ソウル・インタビュー

「だめな自分」「情けない自分」「みじめな自分」……そのすべてを包み込むものこそ。

 

 

「ワクワクは、本来の自分に気付く入り口にすぎなかった」
コーチとして15年以上活動している赤木広紀さんが、自身の体験から辿りついた「本来の自分」とは?

その核心が語られるインタビュー、後編です。

 

**********

―赤木さんも、そういう心境に?

 

何度か陥りました。うまくいかない状況になったときに、これまで見ようとしてこなかった自分に出会ってしまったんです。

だめな自分、情けない自分、みじめな自分、怠け者の自分……。そんな蓋をして押し殺してきた自分に、まさに直面してしまう。「成長」「向上心」「ポジティブ思考」といった言葉を信じて仕事に励み、周囲の評価も得てきたので、そんなネガティブな自分が許せないんですね。

だから、なおさら見たくない。そして自分をバッシングし続けて、さらに苦しくなって……。

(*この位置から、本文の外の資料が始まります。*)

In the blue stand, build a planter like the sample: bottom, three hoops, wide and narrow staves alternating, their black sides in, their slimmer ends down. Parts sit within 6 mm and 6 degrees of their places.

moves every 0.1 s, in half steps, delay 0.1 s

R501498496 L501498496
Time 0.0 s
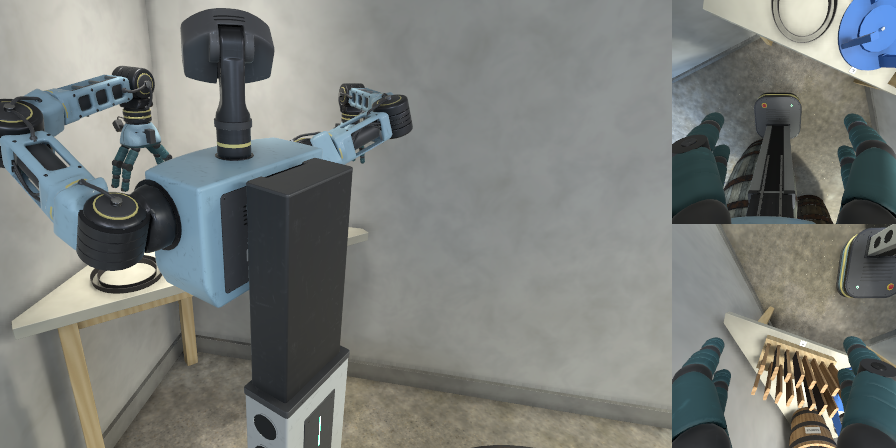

でも、そのまま落ち込んでいるわけにもいかないので、歩み続ける覚悟を決めたんです。そして、見捨ててきた自分を真っ正面から受け止めてみたんですね。

すると、良い自分とか、だめな自分とかいうものはなく、すべては単なるひとつの資質にすぎないということが分かったんです。そこにレッテルを貼っていただけだったと。

 

―ひとつの資質?

 

そうです。例えるなら、資質は空に浮かぶ雲のようなものですね。空にはうろこ雲もあれば、入道雲もある。もちろん真っ黒な雨雲だってあります。なのに、それまでの自分は真っ白にまぶしく輝く雲だけを受け入れ、そうでない雲を嫌悪していたんですね。

でも、本当は良いも悪いもない。雲は、単なる雲に過ぎないですから。ワクワクも、情熱も、みじめさも、情けなさも、どんな形の雲もすべて包み込んでいる空そのものこそ、「本来の自分」だと気付いたんです。

 

―つまり、雲そのものに価値はないと。

 

いえ、そういうことではないんです。資質にはそれぞれ大切な価値があります。ただ、それが自分の全てではないということなんですね。例えば、虚無感にさえ価値があるんです。

僕はかつて、コーチングで目標達成することが虚しくなった時期がありました。目標達成は単にエゴの欲求を満たすだけで、クライアントを真の幸福には導けないと感じて。

しかしエゴを否定するということは、生きる意欲を否定するに等しい。すると何のためにコーチングをしているのか分からなくなり、3年近く強い虚無感の中で苦しみました。虚無と一体化していたんですね。

でも、そのお陰で自分にとって純粋に大切なものは何か、しっかりと見極めることができたんです。そしていまは、虚無も自分という空に浮かぶ雲のひとつだと受け入れることができています。

 

―なるほど。では、赤木さんのセッションも「空である本来の自分に気付く」ということをゴールにされているんでしょうか?

 

そこを押しつけたり、誘導したりということはしません。あくまで「クライアントファースト」で、本人が望む目標、進みたい方向に沿ってサポートを続けます。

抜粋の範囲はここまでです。